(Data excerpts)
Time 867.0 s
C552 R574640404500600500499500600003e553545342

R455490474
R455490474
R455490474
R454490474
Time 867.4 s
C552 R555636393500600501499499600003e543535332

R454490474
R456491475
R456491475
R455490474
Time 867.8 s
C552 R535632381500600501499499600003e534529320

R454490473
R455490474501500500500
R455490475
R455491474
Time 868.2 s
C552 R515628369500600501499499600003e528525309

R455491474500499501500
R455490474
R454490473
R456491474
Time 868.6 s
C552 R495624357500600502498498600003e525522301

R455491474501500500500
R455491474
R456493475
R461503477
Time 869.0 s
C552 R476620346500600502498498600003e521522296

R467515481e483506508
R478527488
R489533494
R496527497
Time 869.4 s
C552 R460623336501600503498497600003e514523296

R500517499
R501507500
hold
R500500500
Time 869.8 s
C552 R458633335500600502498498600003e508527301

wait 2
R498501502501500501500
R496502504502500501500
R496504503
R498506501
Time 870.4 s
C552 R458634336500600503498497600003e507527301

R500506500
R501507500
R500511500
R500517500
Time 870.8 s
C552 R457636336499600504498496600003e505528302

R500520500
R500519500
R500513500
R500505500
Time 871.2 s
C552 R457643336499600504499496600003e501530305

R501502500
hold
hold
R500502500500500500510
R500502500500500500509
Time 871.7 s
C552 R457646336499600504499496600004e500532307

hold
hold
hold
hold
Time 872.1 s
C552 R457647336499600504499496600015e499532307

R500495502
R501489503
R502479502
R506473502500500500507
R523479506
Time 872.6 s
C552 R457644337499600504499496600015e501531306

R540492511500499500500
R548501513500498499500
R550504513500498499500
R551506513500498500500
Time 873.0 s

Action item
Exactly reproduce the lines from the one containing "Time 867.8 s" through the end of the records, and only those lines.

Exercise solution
Time 867.8 s
C552 R535632381500600501499499600003e534529320

R454490473
R455490474501500500500
R455490475
R455491474
Time 868.2 s
C552 R515628369500600501499499600003e528525309

R455491474500499501500
R455490474
R454490473
R456491474
Time 868.6 s
C552 R495624357500600502498498600003e525522301

R455491474501500500500
R455491474
R456493475
R461503477
Time 869.0 s
C552 R476620346500600502498498600003e521522296

R467515481e483506508
R478527488
R489533494
R496527497
Time 869.4 s
C552 R460623336501600503498497600003e514523296

R500517499
R501507500
hold
R500500500
Time 869.8 s
C552 R458633335500600502498498600003e508527301

wait 2
R498501502501500501500
R496502504502500501500
R496504503
R498506501
Time 870.4 s
C552 R458634336500600503498497600003e507527301

R500506500
R501507500
R500511500
R500517500
Time 870.8 s
C552 R457636336499600504498496600003e505528302

R500520500
R500519500
R500513500
R500505500
Time 871.2 s
C552 R457643336499600504499496600003e501530305

R501502500
hold
hold
R500502500500500500510
R500502500500500500509
Time 871.7 s
C552 R457646336499600504499496600004e500532307

hold
hold
hold
hold
Time 872.1 s
C552 R457647336499600504499496600015e499532307

R500495502
R501489503
R502479502
R506473502500500500507
R523479506
Time 872.6 s
C552 R457644337499600504499496600015e501531306

R540492511500499500500
R548501513500498499500
R550504513500498499500
R551506513500498500500
Time 873.0 s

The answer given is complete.